Phenytoin is a commonly prescribed anticonvulsant used to treat most types of seizure disorders and status epilepticus. It is not effective for treatment of absence seizures and it is no longer considered appropriate for the management of toxin-induced or alcohol withdrawal seizures. Historically, phenytoin was used as an antidysrhythmic agent, especially in the treatment of dysrhythmias due to digoxin toxicity. It has fallen out of favor for that use because of the advent of digoxin antibody fragments.
Signs and symptoms of phenytoin toxicity typically correspond to the serum level, and progress from occasional mild nystagmus at 10-20 mcg/mL (the therapeutic range) to coma and seizures at levels above 50 mcg/mL (see Presentation and Workup). Treatment is supportive (see Treatment and Medication).

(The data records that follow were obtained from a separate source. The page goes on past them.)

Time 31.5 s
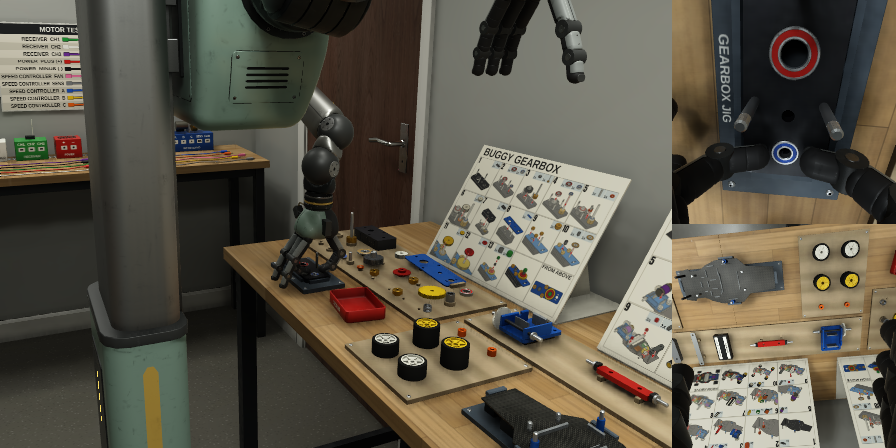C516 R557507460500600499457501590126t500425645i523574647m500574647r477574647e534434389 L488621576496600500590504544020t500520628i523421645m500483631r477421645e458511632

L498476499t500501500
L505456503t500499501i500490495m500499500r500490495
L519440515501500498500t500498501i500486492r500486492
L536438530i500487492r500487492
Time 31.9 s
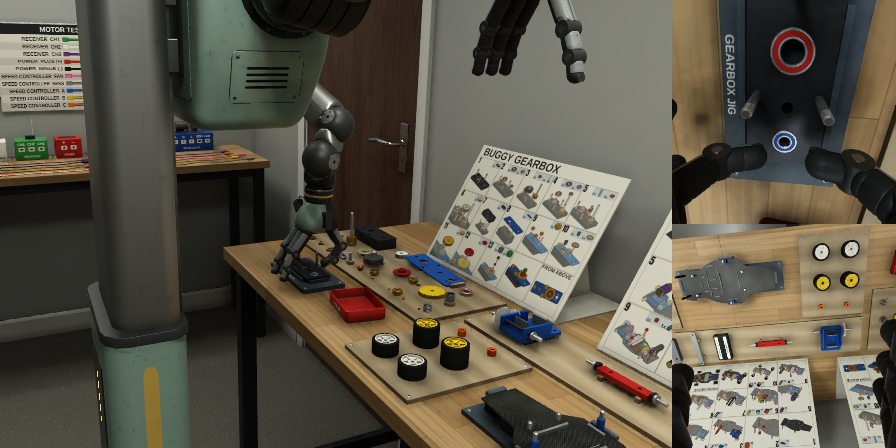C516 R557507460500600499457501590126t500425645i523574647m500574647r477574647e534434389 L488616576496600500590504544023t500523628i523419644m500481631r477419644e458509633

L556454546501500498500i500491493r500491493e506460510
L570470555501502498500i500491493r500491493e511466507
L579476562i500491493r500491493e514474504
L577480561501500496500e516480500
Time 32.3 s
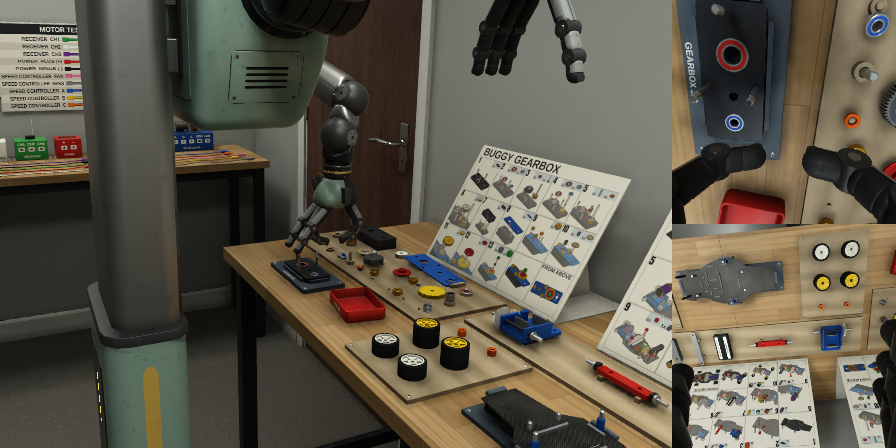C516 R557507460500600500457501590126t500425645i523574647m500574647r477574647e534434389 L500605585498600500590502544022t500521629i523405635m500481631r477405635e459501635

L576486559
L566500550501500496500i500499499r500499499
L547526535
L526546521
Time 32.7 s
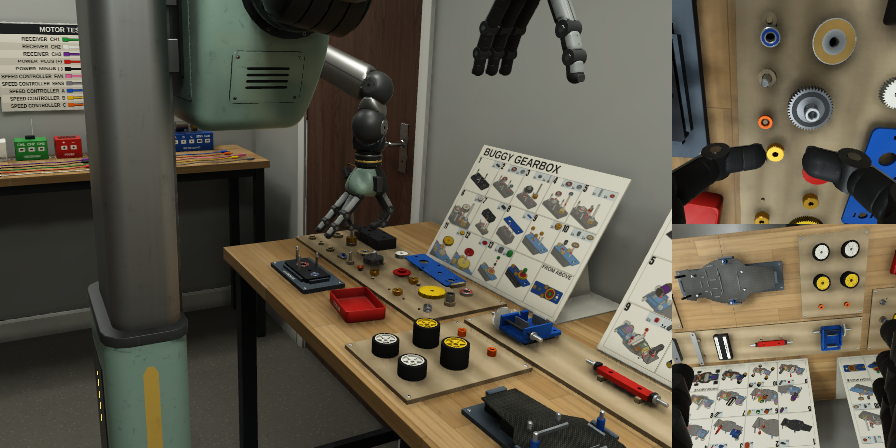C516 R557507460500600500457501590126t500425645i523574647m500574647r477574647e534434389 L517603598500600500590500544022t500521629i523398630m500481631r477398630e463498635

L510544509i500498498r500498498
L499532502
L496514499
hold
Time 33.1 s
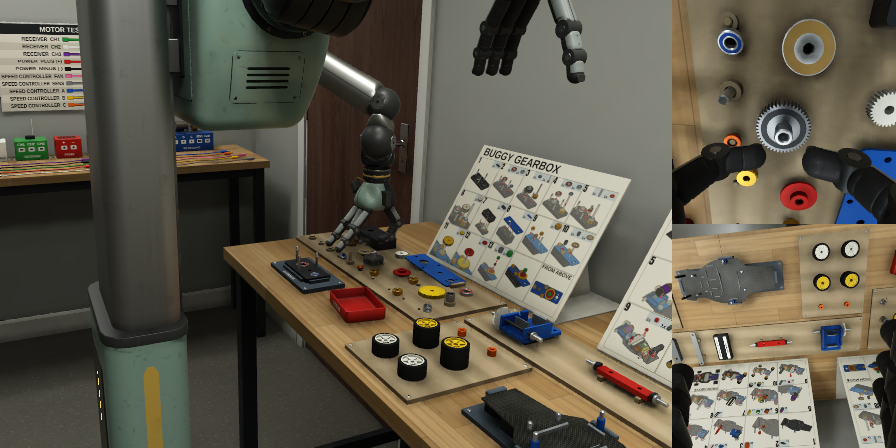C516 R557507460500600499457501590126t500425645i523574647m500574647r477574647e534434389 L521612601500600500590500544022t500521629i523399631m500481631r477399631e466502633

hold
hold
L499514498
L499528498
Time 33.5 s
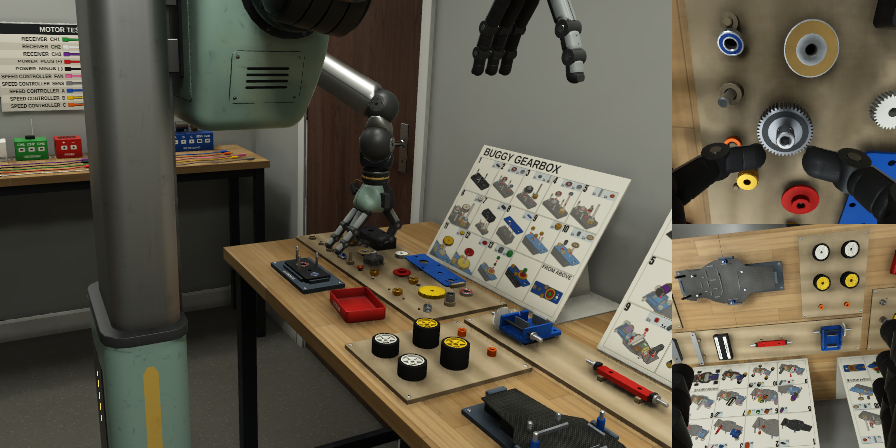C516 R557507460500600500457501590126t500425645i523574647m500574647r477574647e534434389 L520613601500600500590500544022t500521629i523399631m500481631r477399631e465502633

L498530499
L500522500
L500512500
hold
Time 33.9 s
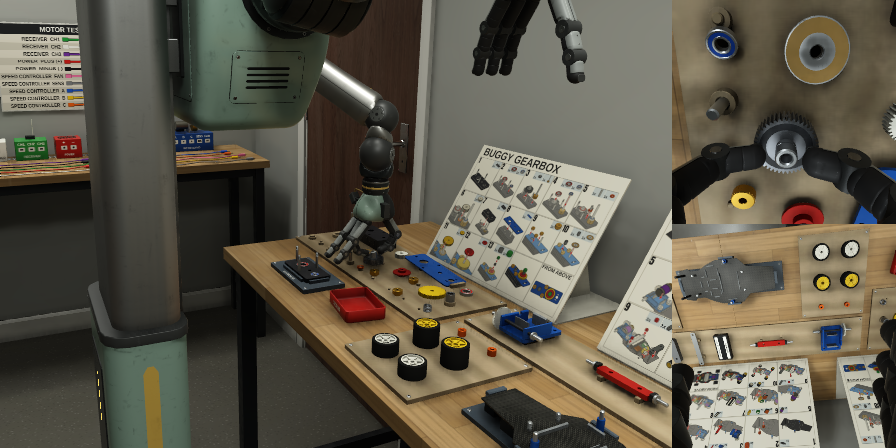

Phenytoin blocks voltage-sensitive sodium channels in neurons.[1] This action leads to a delay in neuronal electrical recovery from inactivation.[2] Phenytoin's inhibitory effect is dependent on the voltage and frequency of neural cell firing; it selectively blocks the neurons that are firing at high frequency. Phenytoin prevents the electrical spread of a focus of irritable tissue from entering normal tissue.
Phenytoin administration has been associated with toxic effects. Phenytoin toxicity depends on the route of administration, duration, exposure, and dosage. The route of administration is the most important determinant of toxicity. Phenytoin may be administered orally or intravenously. In addition, fosphenytoin (water-soluble phenytoin prodrug) may also be administered intramuscularly if intravenous access is unavailable.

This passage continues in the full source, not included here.